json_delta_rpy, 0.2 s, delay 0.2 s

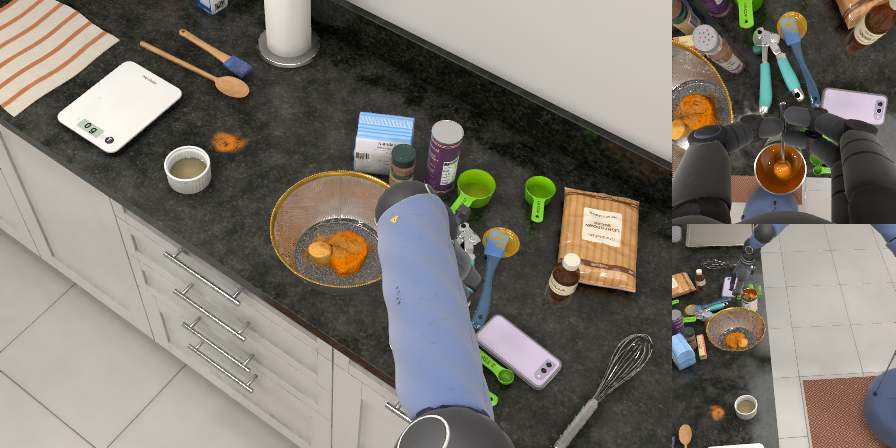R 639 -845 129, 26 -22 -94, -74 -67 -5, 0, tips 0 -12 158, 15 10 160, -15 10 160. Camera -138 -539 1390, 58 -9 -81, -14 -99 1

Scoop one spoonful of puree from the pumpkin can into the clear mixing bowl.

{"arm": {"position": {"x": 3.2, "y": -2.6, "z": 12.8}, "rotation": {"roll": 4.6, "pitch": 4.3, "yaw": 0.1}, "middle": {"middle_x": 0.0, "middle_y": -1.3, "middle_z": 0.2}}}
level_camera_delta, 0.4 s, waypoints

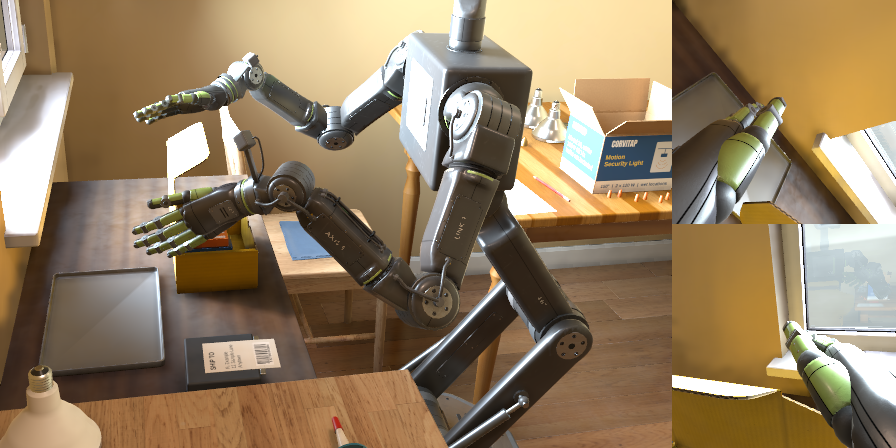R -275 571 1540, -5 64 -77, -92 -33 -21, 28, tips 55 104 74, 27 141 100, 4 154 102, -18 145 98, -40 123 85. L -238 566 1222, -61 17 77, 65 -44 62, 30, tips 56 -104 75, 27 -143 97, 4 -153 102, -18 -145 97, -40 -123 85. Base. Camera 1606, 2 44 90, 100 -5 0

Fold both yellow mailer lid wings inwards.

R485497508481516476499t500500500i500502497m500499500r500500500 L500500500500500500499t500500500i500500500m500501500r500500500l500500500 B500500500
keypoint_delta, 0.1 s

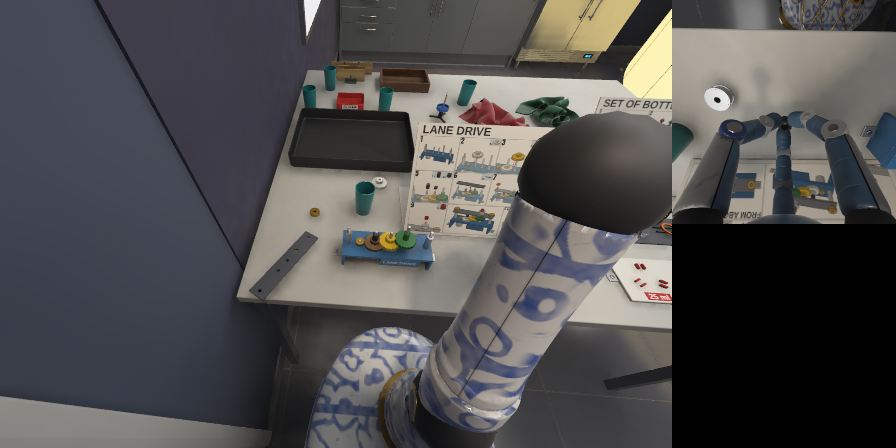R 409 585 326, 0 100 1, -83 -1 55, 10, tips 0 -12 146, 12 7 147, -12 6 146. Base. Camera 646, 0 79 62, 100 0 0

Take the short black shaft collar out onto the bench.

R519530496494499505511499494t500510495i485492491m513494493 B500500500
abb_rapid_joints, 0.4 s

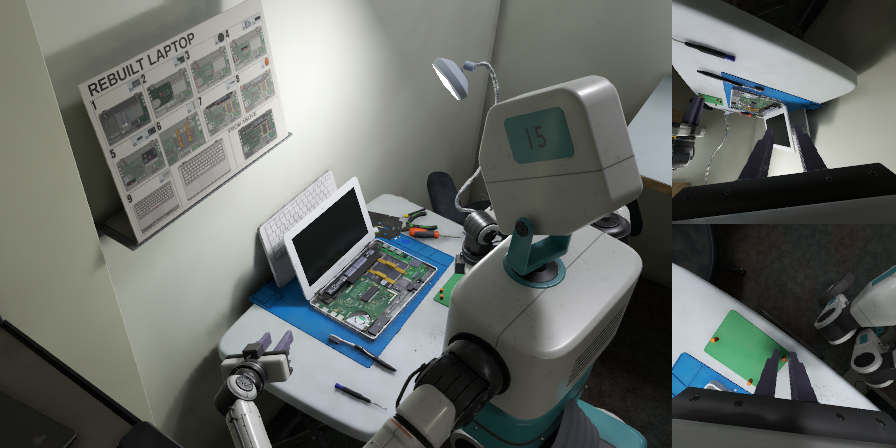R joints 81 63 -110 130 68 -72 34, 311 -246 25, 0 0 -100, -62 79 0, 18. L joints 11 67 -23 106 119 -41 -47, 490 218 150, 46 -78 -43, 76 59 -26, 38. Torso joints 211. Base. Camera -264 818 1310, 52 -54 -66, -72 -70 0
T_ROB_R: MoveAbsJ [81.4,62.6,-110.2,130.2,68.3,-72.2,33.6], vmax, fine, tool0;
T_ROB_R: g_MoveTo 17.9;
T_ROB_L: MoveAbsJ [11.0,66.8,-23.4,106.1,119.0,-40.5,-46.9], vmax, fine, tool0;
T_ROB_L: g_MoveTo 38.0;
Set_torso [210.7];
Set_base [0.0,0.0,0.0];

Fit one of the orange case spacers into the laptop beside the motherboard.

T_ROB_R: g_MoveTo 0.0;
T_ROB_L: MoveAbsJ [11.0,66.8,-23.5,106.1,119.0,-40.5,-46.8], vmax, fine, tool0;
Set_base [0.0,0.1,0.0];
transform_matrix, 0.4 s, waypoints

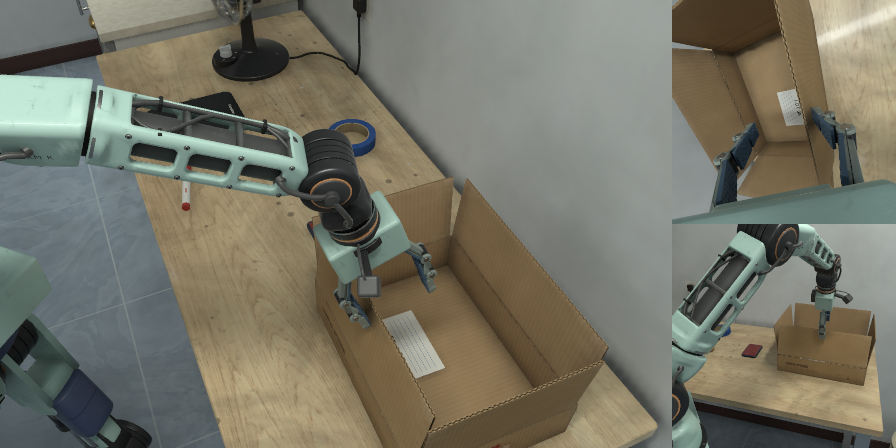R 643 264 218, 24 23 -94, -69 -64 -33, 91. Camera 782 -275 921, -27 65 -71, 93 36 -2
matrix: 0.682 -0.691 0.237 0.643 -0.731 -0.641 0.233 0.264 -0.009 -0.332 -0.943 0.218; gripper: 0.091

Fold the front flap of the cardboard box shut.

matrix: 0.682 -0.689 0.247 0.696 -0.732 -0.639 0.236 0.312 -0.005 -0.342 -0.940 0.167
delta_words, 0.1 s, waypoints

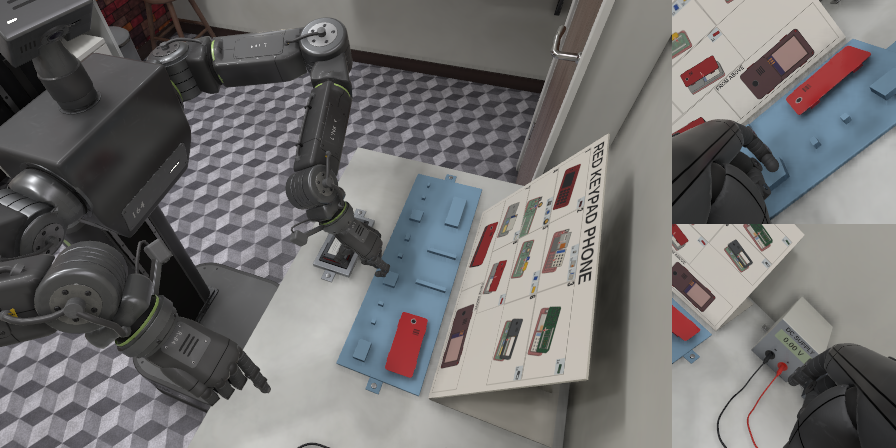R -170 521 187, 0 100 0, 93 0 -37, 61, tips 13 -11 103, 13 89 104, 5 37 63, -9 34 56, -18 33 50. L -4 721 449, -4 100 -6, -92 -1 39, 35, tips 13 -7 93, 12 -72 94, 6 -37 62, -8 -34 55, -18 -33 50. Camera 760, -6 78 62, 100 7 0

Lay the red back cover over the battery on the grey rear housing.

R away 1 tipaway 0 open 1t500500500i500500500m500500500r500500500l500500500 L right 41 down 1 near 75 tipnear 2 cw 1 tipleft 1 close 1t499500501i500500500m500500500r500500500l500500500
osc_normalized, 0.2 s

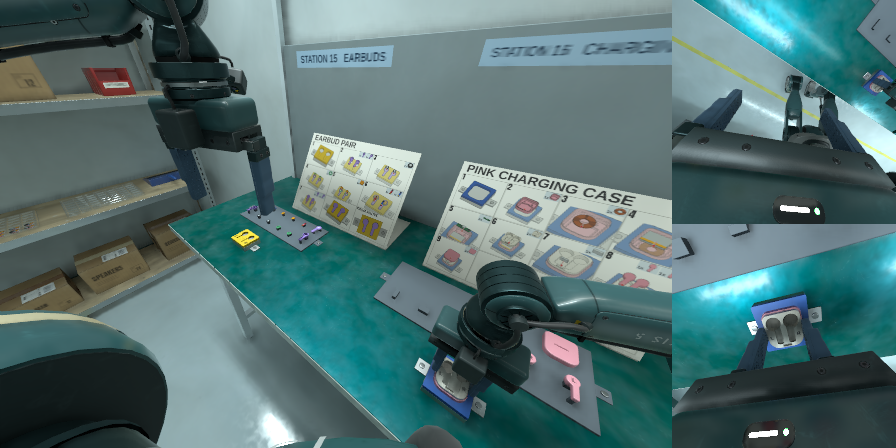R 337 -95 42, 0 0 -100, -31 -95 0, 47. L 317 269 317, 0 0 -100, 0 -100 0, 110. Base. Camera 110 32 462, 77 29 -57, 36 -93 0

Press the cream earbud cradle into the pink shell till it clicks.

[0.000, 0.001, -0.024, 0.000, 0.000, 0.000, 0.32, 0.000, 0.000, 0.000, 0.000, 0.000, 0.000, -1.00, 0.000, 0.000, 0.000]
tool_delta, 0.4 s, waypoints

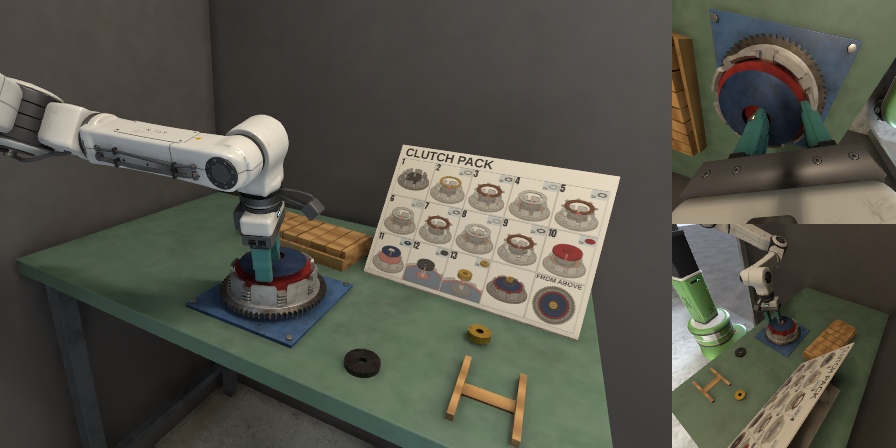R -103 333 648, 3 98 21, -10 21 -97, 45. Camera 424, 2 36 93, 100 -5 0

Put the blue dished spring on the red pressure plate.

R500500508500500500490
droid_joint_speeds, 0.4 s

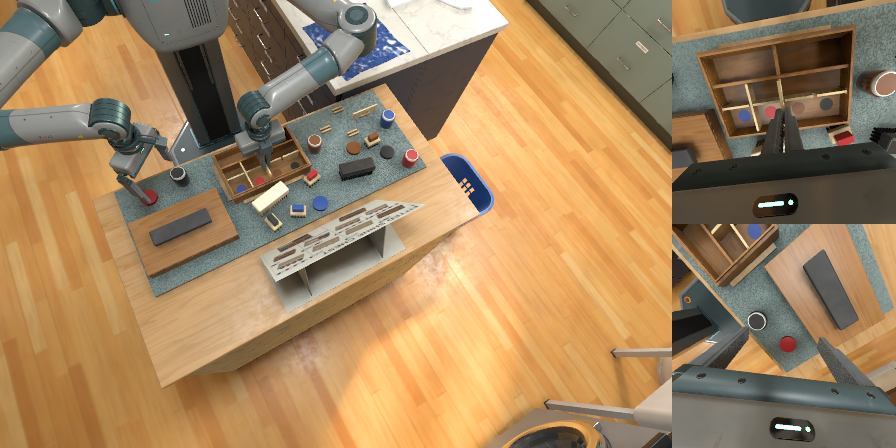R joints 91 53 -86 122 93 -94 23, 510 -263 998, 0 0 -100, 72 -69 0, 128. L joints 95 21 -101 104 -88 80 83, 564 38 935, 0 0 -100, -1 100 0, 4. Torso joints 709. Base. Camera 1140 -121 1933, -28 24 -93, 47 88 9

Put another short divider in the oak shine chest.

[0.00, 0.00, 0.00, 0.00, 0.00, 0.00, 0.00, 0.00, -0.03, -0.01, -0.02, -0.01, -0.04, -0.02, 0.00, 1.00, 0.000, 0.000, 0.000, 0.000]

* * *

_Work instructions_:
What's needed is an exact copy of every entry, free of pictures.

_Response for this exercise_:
json_delta_rpy, 0.2 s, delay 0.2 s

R 639 -845 129, 26 -22 -94, -74 -67 -5, 0, tips 0 -12 158, 15 10 160, -15 10 160. Camera -138 -539 1390, 58 -9 -81, -14 -99 1

Scoop one spoonful of puree from the pumpkin can into the clear mixing bowl.

{"arm": {"position": {"x": 3.2, "y": -2.6, "z": 12.8}, "rotation": {"roll": 4.6, "pitch": 4.3, "yaw": 0.1}, "middle": {"middle_x": 0.0, "middle_y": -1.3, "middle_z": 0.2}}}
level_camera_delta, 0.4 s, waypoints

R -275 571 1540, -5 64 -77, -92 -33 -21, 28, tips 55 104 74, 27 141 100, 4 154 102, -18 145 98, -40 123 85. L -238 566 1222, -61 17 77, 65 -44 62, 30, tips 56 -104 75, 27 -143 97, 4 -153 102, -18 -145 97, -40 -123 85. Base. Camera 1606, 2 44 90, 100 -5 0

Fold both yellow mailer lid wings inwards.

R485497508481516476499t500500500i500502497m500499500r500500500 L500500500500500500499t500500500i500500500m500501500r500500500l500500500 B500500500
keypoint_delta, 0.1 s

R 409 585 326, 0 100 1, -83 -1 55, 10, tips 0 -12 146, 12 7 147, -12 6 146. Base. Camera 646, 0 79 62, 100 0 0

Take the short black shaft collar out onto the bench.

R519530496494499505511499494t500510495i485492491m513494493 B500500500
abb_rapid_joints, 0.4 s

R joints 81 63 -110 130 68 -72 34, 311 -246 25, 0 0 -100, -62 79 0, 18. L joints 11 67 -23 106 119 -41 -47, 490 218 150, 46 -78 -43, 76 59 -26, 38. Torso joints 211. Base. Camera -264 818 1310, 52 -54 -66, -72 -70 0
T_ROB_R: MoveAbsJ [81.4,62.6,-110.2,130.2,68.3,-72.2,33.6], vmax, fine, tool0;
T_ROB_R: g_MoveTo 17.9;
T_ROB_L: MoveAbsJ [11.0,66.8,-23.4,106.1,119.0,-40.5,-46.9], vmax, fine, tool0;
T_ROB_L: g_MoveTo 38.0;
Set_torso [210.7];
Set_base [0.0,0.0,0.0];

Fit one of the orange case spacers into the laptop beside the motherboard.

T_ROB_R: g_MoveTo 0.0;
T_ROB_L: MoveAbsJ [11.0,66.8,-23.5,106.1,119.0,-40.5,-46.8], vmax, fine, tool0;
Set_base [0.0,0.1,0.0];
transform_matrix, 0.4 s, waypoints

R 643 264 218, 24 23 -94, -69 -64 -33, 91. Camera 782 -275 921, -27 65 -71, 93 36 -2
matrix: 0.682 -0.691 0.237 0.643 -0.731 -0.641 0.233 0.264 -0.009 -0.332 -0.943 0.218; gripper: 0.091

Fold the front flap of the cardboard box shut.

matrix: 0.682 -0.689 0.247 0.696 -0.732 -0.639 0.236 0.312 -0.005 -0.342 -0.940 0.167
delta_words, 0.1 s, waypoints

R -170 521 187, 0 100 0, 93 0 -37, 61, tips 13 -11 103, 13 89 104, 5 37 63, -9 34 56, -18 33 50. L -4 721 449, -4 100 -6, -92 -1 39, 35, tips 13 -7 93, 12 -72 94, 6 -37 62, -8 -34 55, -18 -33 50. Camera 760, -6 78 62, 100 7 0

Lay the red back cover over the battery on the grey rear housing.

R away 1 tipaway 0 open 1t500500500i500500500m500500500r500500500l500500500 L right 41 down 1 near 75 tipnear 2 cw 1 tipleft 1 close 1t499500501i500500500m500500500r500500500l500500500
osc_normalized, 0.2 s

R 337 -95 42, 0 0 -100, -31 -95 0, 47. L 317 269 317, 0 0 -100, 0 -100 0, 110. Base. Camera 110 32 462, 77 29 -57, 36 -93 0

Press the cream earbud cradle into the pink shell till it clicks.

[0.000, 0.001, -0.024, 0.000, 0.000, 0.000, 0.32, 0.000, 0.000, 0.000, 0.000, 0.000, 0.000, -1.00, 0.000, 0.000, 0.000]
tool_delta, 0.4 s, waypoints

R -103 333 648, 3 98 21, -10 21 -97, 45. Camera 424, 2 36 93, 100 -5 0

Put the blue dished spring on the red pressure plate.

R500500508500500500490
droid_joint_speeds, 0.4 s

R joints 91 53 -86 122 93 -94 23, 510 -263 998, 0 0 -100, 72 -69 0, 128. L joints 95 21 -101 104 -88 80 83, 564 38 935, 0 0 -100, -1 100 0, 4. Torso joints 709. Base. Camera 1140 -121 1933, -28 24 -93, 47 88 9

Put another short divider in the oak shine chest.

[0.00, 0.00, 0.00, 0.00, 0.00, 0.00, 0.00, 0.00, -0.03, -0.01, -0.02, -0.01, -0.04, -0.02, 0.00, 1.00, 0.000, 0.000, 0.000, 0.000]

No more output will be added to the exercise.